Sunday, February 20, 2022

Dutch PM apologizes for brutality during 1945-1949 Indonesian war
By UPI Staff

Women train for the Indonesian war for independence in 1945. 
File Photo by Wikimedia Commons.

Feb. 17 (UPI) -- Dutch Prime Minister Mark Rutte apologized for the systematic and widespread violence exercised by the Netherlands during the 1945-49 Indonesian war of independence.

An inquiry revealed that the Netherlands' military and intelligence services were sanctioned by the highest levels of government to carry out executions and torture in Indonesia.

Since 1969, the Netherlands has held that there were only isolated cases of excess violence and that the armed forces behaved correctly.

The report -- the result of a four-and-a-half-year research project funded by the government -- proved otherwise.

"I make a deep apology to the people of Indonesia today for the systematic and widespread extreme violence by the Dutch side in those years and the consistent looking away by previous cabinets," Rutte said, according to The Guardian. "The prevailing culture was one of looking away, shirking and a misplaced colonial sense of superiority.

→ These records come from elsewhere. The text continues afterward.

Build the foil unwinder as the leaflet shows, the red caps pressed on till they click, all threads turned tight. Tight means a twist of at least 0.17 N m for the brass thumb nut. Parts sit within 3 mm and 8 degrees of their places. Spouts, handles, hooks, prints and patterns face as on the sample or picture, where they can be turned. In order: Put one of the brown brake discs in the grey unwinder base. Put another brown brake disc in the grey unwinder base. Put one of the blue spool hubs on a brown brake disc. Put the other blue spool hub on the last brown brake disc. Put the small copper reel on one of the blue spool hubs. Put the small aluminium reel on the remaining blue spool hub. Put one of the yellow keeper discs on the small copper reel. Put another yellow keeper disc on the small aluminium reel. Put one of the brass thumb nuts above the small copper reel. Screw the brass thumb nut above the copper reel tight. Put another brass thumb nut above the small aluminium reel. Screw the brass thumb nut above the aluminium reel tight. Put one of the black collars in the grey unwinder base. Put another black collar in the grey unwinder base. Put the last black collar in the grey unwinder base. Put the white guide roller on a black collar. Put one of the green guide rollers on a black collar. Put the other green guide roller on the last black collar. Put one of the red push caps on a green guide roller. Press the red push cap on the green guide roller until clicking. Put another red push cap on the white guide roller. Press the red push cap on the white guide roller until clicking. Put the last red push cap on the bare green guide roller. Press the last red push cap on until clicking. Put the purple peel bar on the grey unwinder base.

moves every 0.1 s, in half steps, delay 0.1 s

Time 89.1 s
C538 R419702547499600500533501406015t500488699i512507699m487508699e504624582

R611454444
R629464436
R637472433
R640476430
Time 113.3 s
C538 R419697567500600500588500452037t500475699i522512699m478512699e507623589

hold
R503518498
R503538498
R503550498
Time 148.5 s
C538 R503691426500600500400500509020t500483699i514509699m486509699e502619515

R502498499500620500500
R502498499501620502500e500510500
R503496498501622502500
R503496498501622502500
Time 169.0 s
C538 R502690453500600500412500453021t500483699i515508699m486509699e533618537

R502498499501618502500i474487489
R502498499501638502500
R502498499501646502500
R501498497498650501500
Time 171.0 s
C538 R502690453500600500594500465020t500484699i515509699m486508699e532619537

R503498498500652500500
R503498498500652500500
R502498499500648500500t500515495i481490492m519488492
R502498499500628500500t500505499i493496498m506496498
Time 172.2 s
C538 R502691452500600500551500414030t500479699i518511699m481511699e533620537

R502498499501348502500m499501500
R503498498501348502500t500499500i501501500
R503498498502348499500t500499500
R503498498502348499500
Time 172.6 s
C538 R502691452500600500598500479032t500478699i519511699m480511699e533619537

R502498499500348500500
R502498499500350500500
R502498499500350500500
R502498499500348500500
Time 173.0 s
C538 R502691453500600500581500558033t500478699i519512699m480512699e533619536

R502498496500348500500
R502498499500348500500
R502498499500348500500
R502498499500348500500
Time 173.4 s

That is a painful realization, even after so many years."

The Indonesian war of independence was spurred just two days after Japan surrendered in World War II on Aug. 16, 1945. Revolutionaries Sukarno and Mohammad Hatta declared independence from the Dutch's 350-year rule over Indonesia -- a move contested by The Hague.

Between then and Dec. 27, 1949, approximately 100,000 Indonesians were killed compared to 5,300 Dutch militia.

The report shows that the army was frequently guilty of torture, detention under inhumane circumstances, arson of houses and villages, and arbitrary mass arrests and internments.

The research was conducted by the Royal Netherlands Institute of Southeast Asian and Caribbean Studies, the Netherlands Institute of Military History and the Institute for War, Holocaust, and Genocide Studies, and will be published in 14 books.